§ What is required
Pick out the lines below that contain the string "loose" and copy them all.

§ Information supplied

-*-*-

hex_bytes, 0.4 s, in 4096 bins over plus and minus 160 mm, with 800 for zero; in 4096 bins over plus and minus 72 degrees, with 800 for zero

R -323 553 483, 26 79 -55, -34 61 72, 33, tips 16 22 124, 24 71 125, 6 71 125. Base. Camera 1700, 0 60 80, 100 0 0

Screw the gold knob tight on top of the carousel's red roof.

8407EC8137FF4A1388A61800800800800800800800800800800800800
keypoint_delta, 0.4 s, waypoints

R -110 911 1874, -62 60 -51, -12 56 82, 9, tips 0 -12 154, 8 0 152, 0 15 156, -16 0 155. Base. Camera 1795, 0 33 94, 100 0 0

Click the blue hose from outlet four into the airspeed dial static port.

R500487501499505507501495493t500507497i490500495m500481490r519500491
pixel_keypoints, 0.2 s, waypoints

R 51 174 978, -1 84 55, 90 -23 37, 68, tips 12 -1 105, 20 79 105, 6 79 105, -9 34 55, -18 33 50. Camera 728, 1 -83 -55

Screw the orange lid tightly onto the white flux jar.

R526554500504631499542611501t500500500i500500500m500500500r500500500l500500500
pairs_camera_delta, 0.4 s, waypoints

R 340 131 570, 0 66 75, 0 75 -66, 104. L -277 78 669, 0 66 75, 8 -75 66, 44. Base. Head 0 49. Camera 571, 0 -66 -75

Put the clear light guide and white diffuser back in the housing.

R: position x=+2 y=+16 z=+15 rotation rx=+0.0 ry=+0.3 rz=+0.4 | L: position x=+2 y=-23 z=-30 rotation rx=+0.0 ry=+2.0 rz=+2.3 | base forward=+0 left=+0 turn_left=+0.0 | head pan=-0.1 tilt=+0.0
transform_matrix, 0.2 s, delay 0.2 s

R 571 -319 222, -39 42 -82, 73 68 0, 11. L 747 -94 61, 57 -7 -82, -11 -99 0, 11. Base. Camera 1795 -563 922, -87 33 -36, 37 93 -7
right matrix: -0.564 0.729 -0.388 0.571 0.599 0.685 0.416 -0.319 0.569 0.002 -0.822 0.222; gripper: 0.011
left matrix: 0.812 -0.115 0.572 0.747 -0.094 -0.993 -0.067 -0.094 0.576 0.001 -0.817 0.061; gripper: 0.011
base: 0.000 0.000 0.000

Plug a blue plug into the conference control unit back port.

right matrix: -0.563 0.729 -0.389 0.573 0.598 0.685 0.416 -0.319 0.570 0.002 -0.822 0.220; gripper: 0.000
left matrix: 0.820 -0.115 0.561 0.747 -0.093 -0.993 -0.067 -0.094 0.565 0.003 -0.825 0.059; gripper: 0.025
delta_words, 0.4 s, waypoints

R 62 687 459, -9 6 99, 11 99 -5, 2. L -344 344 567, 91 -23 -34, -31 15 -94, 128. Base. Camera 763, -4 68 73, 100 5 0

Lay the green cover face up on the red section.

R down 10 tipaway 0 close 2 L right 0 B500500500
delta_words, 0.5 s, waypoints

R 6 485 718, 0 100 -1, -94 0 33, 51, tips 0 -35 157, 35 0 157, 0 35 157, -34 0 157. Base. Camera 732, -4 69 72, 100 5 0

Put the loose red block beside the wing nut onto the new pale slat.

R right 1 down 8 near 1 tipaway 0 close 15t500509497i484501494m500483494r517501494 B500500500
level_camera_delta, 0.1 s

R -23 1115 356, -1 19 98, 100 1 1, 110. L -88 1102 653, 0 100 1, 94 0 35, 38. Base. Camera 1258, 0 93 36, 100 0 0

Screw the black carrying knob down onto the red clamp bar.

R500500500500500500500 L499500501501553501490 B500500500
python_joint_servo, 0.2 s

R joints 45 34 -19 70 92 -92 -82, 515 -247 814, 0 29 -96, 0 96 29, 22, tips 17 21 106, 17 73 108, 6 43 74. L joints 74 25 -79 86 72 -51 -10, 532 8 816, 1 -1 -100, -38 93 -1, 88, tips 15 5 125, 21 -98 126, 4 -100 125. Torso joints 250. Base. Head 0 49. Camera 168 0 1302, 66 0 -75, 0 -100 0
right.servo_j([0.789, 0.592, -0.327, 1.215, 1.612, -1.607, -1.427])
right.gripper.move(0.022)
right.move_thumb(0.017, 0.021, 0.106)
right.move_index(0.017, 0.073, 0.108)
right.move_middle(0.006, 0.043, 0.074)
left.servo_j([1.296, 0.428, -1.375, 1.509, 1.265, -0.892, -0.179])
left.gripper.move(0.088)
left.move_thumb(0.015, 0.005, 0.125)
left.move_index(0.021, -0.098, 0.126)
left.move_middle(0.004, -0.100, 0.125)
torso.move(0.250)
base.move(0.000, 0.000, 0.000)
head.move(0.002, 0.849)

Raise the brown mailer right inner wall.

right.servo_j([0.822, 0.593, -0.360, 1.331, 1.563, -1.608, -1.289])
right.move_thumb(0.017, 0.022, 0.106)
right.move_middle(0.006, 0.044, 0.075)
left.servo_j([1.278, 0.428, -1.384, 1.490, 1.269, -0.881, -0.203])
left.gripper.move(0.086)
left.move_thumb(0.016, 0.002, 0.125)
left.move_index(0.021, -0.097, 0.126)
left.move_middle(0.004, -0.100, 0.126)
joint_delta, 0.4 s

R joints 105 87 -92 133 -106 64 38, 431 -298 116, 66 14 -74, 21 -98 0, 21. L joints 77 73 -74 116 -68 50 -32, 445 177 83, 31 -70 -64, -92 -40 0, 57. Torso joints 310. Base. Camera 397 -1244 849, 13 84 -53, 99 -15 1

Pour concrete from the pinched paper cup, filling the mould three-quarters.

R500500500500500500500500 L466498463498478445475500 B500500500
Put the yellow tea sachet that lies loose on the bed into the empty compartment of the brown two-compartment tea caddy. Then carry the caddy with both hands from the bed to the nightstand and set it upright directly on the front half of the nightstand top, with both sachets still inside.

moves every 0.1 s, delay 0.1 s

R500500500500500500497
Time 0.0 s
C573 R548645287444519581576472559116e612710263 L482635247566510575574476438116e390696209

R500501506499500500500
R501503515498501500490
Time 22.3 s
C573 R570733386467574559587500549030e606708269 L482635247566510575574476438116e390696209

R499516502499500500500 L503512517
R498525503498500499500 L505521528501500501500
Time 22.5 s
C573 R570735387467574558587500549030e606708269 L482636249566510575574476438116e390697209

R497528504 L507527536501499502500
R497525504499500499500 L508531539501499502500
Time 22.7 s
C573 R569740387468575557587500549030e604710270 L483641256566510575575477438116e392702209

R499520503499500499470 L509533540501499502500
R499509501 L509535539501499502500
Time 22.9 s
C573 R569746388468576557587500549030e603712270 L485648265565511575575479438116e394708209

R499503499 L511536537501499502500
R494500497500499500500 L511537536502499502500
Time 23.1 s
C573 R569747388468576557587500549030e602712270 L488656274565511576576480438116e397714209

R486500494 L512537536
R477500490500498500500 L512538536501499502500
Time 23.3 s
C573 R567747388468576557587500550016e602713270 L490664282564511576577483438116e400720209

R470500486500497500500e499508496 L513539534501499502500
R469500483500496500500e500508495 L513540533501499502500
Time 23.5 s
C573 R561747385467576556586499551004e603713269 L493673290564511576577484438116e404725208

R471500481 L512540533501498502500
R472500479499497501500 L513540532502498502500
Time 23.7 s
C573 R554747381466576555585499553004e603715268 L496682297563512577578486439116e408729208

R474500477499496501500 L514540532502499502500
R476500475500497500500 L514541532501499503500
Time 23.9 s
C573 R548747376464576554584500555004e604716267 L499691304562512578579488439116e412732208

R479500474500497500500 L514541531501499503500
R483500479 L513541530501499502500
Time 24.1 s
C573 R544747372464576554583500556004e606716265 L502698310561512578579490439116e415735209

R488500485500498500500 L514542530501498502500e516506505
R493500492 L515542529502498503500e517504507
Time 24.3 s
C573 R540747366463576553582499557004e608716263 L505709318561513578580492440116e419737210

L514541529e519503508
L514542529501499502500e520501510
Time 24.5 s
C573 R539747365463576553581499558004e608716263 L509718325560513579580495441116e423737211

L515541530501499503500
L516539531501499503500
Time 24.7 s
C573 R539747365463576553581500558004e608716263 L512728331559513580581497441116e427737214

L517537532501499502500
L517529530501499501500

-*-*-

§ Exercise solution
Put the loose red block beside the wing nut onto the new pale slat.
Put the yellow tea sachet that lies loose on the bed into the empty compartment of the brown two-compartment tea caddy. Then carry the caddy with both hands from the bed to the nightstand and set it upright directly on the front half of the nightstand top, with both sachets still inside.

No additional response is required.